MLOps has become an integral part of Data Science operations. It aims to ensure that experiments are reproducible and production is managed correctly.

Reproducibility

It is crucial to record the results of all experiments and house these results on a unified platform. This platform should contain our metrics and potentially our checkpoints. For this purpose, DataLab Group employs MLFlow as a tool to secure storage for all the metrics.

Continuous Integration

At DataLab Group, we have conducted experiments using KubeFlow to trigger trains from our CI. The resulting training leads to metrics stored in MLFlow. If the performance metrics are satisfactory, the new model is deployed.

Monitoring

A key aspect of MLOps is ensuring the consistent performance of our models. To achieve this, DataLab Group has established its own monitoring platform, called “MonIA”. Our platform uses several metrics to track the performances of our models in production and to alert the teams in case of detected anomalies, like detecting a drift in data or concepts for example.

Data Quality

The performance and precision of Machine Learning models are significantly impacted by the quality of the training data. It’s crucial to validate the quality with every new batch of data, during the training or prediction steps, to ensure steady performance.

In a fully industrial environment, these validations should be initiated automatically with each run, providing alerts if the data falls short of the necessary quality standards.

At Datalab, we’ve created a data validation tool called “Diagnos”. This tool, particularly designed for tabular data, is set up at the start of our ML pipelines. It guarantees that the data consistently fulfills quality standards and complies with the initial criteria.

Data Cataloging

Data Cataloging is a systematic approach to documenting data, creating an extensive inventory of a company’s data assets. It provides a structured, searchable resource that allows users to efficiently comprehend and locate the necessary data.

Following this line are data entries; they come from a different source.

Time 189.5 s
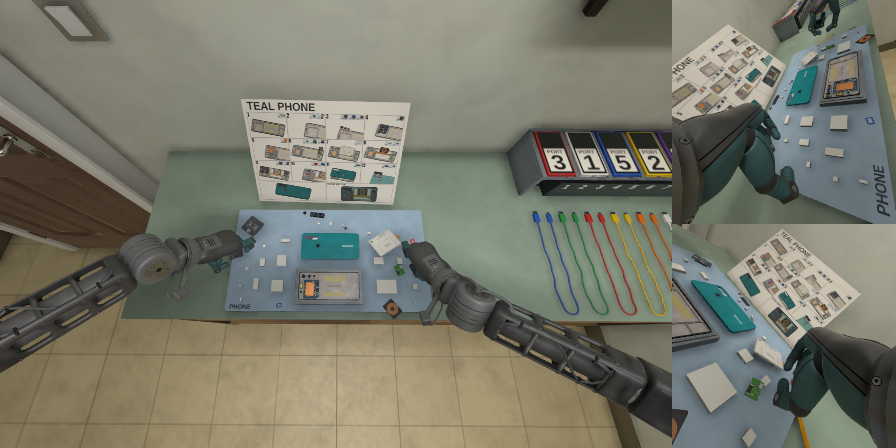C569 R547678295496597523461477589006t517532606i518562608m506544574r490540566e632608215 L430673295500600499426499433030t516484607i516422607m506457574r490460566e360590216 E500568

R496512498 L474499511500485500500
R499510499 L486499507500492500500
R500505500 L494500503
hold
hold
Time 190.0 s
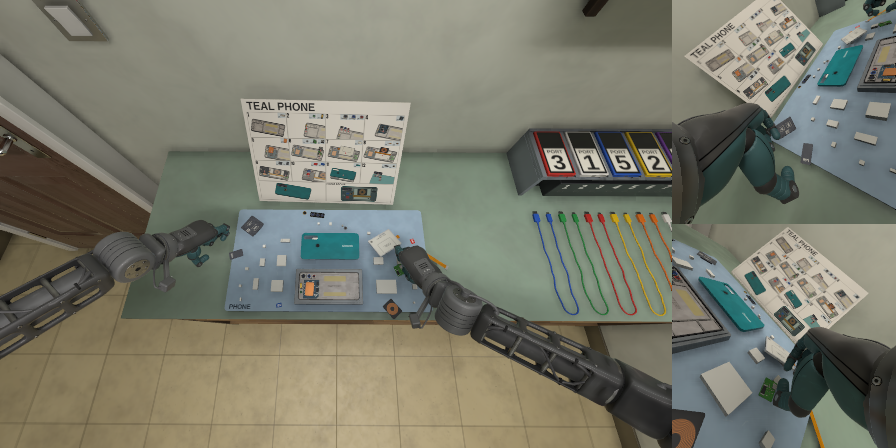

This practice helps us maintain a clear “project lineage”, allowing us to trace the data used at each project phase and how it was generated, without requiring code comprehension or technical documentation review. This is especially useful for non-coders. Also, this approach aids in the role transition process, ensuring seamless continuity.

Data Versioning

Data versioning is the practice of managing and recording changes in datasets over time.

This method is particularly crucial for ensuring reproducibility, especially during a project’s experimental phase, when numerous data iterations need to be explored before choosing the most efficient version for model training.

There are two primary strategies for data versioning. One strategy involves taking a comprehensive “snapshot” of the database, while the other strategy concentrates on tracking alterations or discrepancies between two versions.

At DataLab, we have studied and experimented several technologies to ensure a robust versioning process applicable to all the use cases we develop for our customers. We have also put in place guidelines and best practices do well document the process of data versioning.